Vincent Zoonekynd's Blog

Thu, 26 Jan 2006: Blosxom

Since I decided to revive my web page, to update it on a more regular basis, to resume a frequent web activity, I have a look at a couple of Blog engines. I want one that allows me to write in a text editor, not in a web browser, that allows me to type text, not HTML, that allows me to use my own (pre-wiki) tagging, that produces static files.

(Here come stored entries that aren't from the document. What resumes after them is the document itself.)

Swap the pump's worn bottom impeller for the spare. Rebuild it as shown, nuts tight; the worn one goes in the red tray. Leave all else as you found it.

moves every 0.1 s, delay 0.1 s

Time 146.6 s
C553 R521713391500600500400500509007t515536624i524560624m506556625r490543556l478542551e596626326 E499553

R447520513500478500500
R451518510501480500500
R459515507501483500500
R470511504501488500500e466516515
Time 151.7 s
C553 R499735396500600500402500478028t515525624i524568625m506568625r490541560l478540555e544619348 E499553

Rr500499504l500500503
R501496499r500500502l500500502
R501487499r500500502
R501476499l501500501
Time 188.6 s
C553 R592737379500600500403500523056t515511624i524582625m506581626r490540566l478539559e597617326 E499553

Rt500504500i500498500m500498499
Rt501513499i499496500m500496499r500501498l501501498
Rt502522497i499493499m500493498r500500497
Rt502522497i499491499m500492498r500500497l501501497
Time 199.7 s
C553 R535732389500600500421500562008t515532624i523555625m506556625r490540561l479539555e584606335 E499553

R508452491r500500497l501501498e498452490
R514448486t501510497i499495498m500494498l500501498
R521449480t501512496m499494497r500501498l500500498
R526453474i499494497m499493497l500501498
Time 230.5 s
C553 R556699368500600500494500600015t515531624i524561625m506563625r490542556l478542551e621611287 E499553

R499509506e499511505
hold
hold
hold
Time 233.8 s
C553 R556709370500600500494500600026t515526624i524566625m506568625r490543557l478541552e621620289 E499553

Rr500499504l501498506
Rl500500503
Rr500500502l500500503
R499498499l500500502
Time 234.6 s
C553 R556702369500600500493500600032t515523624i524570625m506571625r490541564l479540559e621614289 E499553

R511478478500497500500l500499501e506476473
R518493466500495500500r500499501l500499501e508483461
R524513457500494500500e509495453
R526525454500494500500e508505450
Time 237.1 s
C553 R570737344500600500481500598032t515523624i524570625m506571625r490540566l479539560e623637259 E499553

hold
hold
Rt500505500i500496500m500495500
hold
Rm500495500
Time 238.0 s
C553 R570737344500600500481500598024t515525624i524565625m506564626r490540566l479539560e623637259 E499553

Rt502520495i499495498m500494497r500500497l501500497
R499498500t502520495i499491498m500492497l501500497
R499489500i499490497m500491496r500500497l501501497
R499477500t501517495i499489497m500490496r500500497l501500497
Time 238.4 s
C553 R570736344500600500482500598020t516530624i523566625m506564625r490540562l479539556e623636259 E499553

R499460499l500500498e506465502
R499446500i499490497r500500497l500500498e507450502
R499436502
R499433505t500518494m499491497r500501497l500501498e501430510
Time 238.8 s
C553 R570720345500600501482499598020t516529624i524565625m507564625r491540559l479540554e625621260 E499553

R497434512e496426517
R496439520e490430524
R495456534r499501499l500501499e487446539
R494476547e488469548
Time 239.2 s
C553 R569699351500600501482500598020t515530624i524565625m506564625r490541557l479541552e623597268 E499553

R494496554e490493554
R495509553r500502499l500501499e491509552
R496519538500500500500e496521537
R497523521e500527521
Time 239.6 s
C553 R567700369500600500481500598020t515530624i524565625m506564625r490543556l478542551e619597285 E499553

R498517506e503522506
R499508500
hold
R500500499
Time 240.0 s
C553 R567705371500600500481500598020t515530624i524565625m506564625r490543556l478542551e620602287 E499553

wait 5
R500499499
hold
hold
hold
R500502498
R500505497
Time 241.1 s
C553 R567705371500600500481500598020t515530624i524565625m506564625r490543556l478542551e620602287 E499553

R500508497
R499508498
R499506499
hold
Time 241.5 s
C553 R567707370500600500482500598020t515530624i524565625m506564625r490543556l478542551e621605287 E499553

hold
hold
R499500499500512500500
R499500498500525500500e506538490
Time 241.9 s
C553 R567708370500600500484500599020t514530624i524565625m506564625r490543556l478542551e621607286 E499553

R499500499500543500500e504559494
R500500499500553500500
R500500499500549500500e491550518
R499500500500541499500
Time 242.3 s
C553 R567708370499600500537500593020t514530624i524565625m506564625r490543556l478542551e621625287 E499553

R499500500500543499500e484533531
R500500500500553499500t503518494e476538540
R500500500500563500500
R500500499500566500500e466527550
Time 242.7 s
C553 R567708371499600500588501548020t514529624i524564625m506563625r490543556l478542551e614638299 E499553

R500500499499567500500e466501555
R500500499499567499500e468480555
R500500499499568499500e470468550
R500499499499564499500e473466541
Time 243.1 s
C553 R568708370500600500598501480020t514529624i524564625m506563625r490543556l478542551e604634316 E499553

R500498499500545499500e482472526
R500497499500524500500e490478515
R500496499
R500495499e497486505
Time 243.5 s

Most blog engines are dynamic (meaning that the contents are stored on the web server, as text files or inside a database, and that the actual HTML pages are only generated when requested), but Blosxom (and probably PyBlosxom, its Python cousin, as well) also allows for the generation of static web sites (i.e., we can generate all the HTML pages at once and only transfer them to the web server).

http://www.blosxom.com/
http://research.operationaldynamics.com/blogs/andrew/meta/blosxom/blosxom-colophon.html
http://groups.yahoo.com/group/blosxom/
http://blosxom.ookee.com/blog/
http://hail2u.net/archives/bsk.html
http://www.blosxom.com/plugins/
http://fletcher.freeshell.org/wiki/BlosxomPlugins

A Naked blog

Let us first check how (if) it works and how it looks with no configuration, no plugin whatsoever.

Installation

I download it:

wget http://www.blosxom.com/downloads/blosxom.zip
unzip blosxom.zip

I edit a few variables:

vi blosxom.cgi

namely,

$blog_title = "Vincent Zoonekynd's Weblog";
$blog_description = "Vincent Zoonekynd's Weblog";
$datadir = "/tmp/Blogs/Txt";         # Where the raw, unprocessed, *.txt articles are
$static_dir = "/tmp/Blogs/Result";   # Where to store the HTML and RSS files
$static_password = "noPassword";
$static_entries = 1;                 # A spent a LONG time trying to find
                                     # why the individual entries were not
		       # created...
$url = "file:///home/zoonek/notes/blosxom/Result";   # This is just a test:
                                                     # the result will be
				       # accessed through the
				       # file:// protocol
				       # instead of http://

I write a Makefile:

all:
        rm -rf Result
 perl blosxom.cgi -password=noPassword

I put some *.txt files in the $datadir directory:

zoonek@gentoo /tmp/Blogs/Txt $ find
.
./Linux
./Linux/2005-09-01_Mandrake_10_1.txt
./Linux/2005-12-01_Mandrake_2006.txt
./Linux/2005-12-23-Suse.txt
./Linux/2005-12-31_Ubuntu.txt
./Linux/2006-01-01_Gentoo.txt
./Photo
./Photo/2005-10-09_Nikon_D50.txt
./Photo/2006-01-14_Book__Beyond__Visions_of_the_Interplanetary_Probes.txt

and I generate the files:

make

Results

I can then check the results in the $static_dir directory.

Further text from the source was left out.